Abdullah said what was needed was a change in
the mindset and attitude of civil servants to be
trustworthy and to resist the temptation of "easy
money".
His comments came just a couple of days after
a young couple on a date at the Kuala Lumpur City Center
park complained that they were issued a summons for
"indecent behavior" after they had refused to pay off
city council enforcement officers. The complaint alleged
that the couple were told the summons would involve
between RM300 and RM500 (US$79-$132) and the officers
then offered to help them settle it at a reduced rate
without issuing a summons.
Many Malaysians
reading this news report would not have been surprised,
to say the least. The incident sparked a torrent of
debate and discussion as to what should be done to wipe
out corruption in Malaysia.
It is understandable
why Abdullah is so keen to clean up Malaysia's act when
he assumes power. Competition among Southeast Asian
nations and China for foreign direct investment in the
region has become intense. As scarce funds flow to North
Asia, the need for reforms in countries like Malaysia
assumes greater urgency.
But many critics have
been quick to point out that by focusing on civil
servants, Abdullah risks missing the forest for the
woods. The biggest obstacle to improving transparency in
Malaysia and wiping out graft is the worrying extent to
which politics and business are intertwined. This close
nexus between politics and business inevitably results
in cronyism and political patronage.
No sooner
had Abdullah spoken than questions started being asked
about the involvement of his brother, Ibrahim, in a
consortium that would buy a Malaysia Airlines (MAS)

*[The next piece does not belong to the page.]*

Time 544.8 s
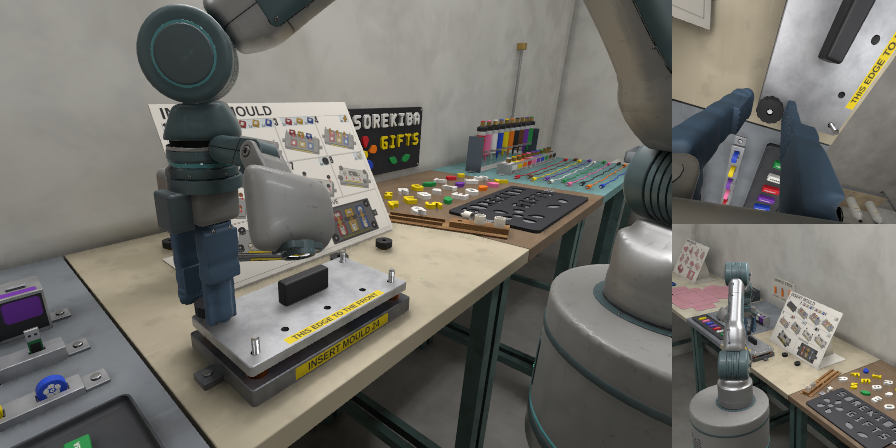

subsidiary in a favorable deal that was said to
guarantee returns over nine years. Ibrahim's company
reportedly has a 51 percent stake in the consortium.
The deal prompted an opposition parliamentarian
from Parti Islam SeMalaysia (PAS), Husam Musa, to write
to Abdullah asking whether the privatization deal would
lead to a loss for MAS and the nation. "If the
revenue-guarantee clause is true, then the contract is
no longer privatization but a profit guarantee by the
government to [the purchasing consortium], where family
ties exist between the main shareholder of the company
and the deputy prime minister," he was reported as
saying.
Abdullah's call for an end to corruption
has a parallel. Soon after Mahathir became premier in
1981, he unveiled the rallying cry for his new
administration in April 1982: "Bersih, Cekap, dan
Amanah" (Clean, Efficient and Trustworthy). But by
July 1983, that policy was in tatters after investigator
Jalil Ibrahim was found dead - strangled and stuffed
into a large suitcase in Hong Kong. Jalil had been sent
to Hong Kong to investigate massive losses in Bumiputra
Malaysia Finance, a subsidiary of state-owned Bank
Bumiputra.
From then on, scandal after financial
scandal plagued the Mahathir administration, the largest
and yet to be resolved involving spectacular unexplained
losses totaling RM10 billion at Perwaja Steel, a
government-backed heavy-industry project shrouded under
allegations of irregularities.
One of the
biggest stumbling blocks in the battle against
corruption is that the ACA is hardly independent,
reporting as it does to the Prime Minister's Department.
This major structural flaw makes in almost impossible
for the agency to investigate high-level corruption
involving ministers and senior officials without
clearance from the very top. Where such cases are
actually investigated, the probe can take years to be
completed, often with a finding of insufficient
evidence. Many have called for the ACA to be converted
into an independent commission against corruption,
accountable to an independent authority.
It doesn't
help that the ruling-coalition parties have extensive
business interests either directly or via proxies.
Political patronage and privatization have been abused
to consolidate politically linked businesspeople and
firms. What's more, affirmative-action policies favoring
the economically disadvantaged Malays and other
indigenous groups have been abused to assist
well-connected officials, ministers and businesspeople.
This would include the lack of open tenders for
infrastructure projects and the special allocation of
shares and licenses to those who are not exactly
disadvantaged.
Critics have pointed out that the
battle against corruption should start from the top
through "leadership by example" - another Mahathir
administration slogan that failed to inspire. Unless
Abdullah has the political will to tackle the structural
and deeply rooted systemic problem of graft, few critics
expect his campaign against corruption to amount to
much.
(Copyright 2003 Asia Times Online Co, Ltd.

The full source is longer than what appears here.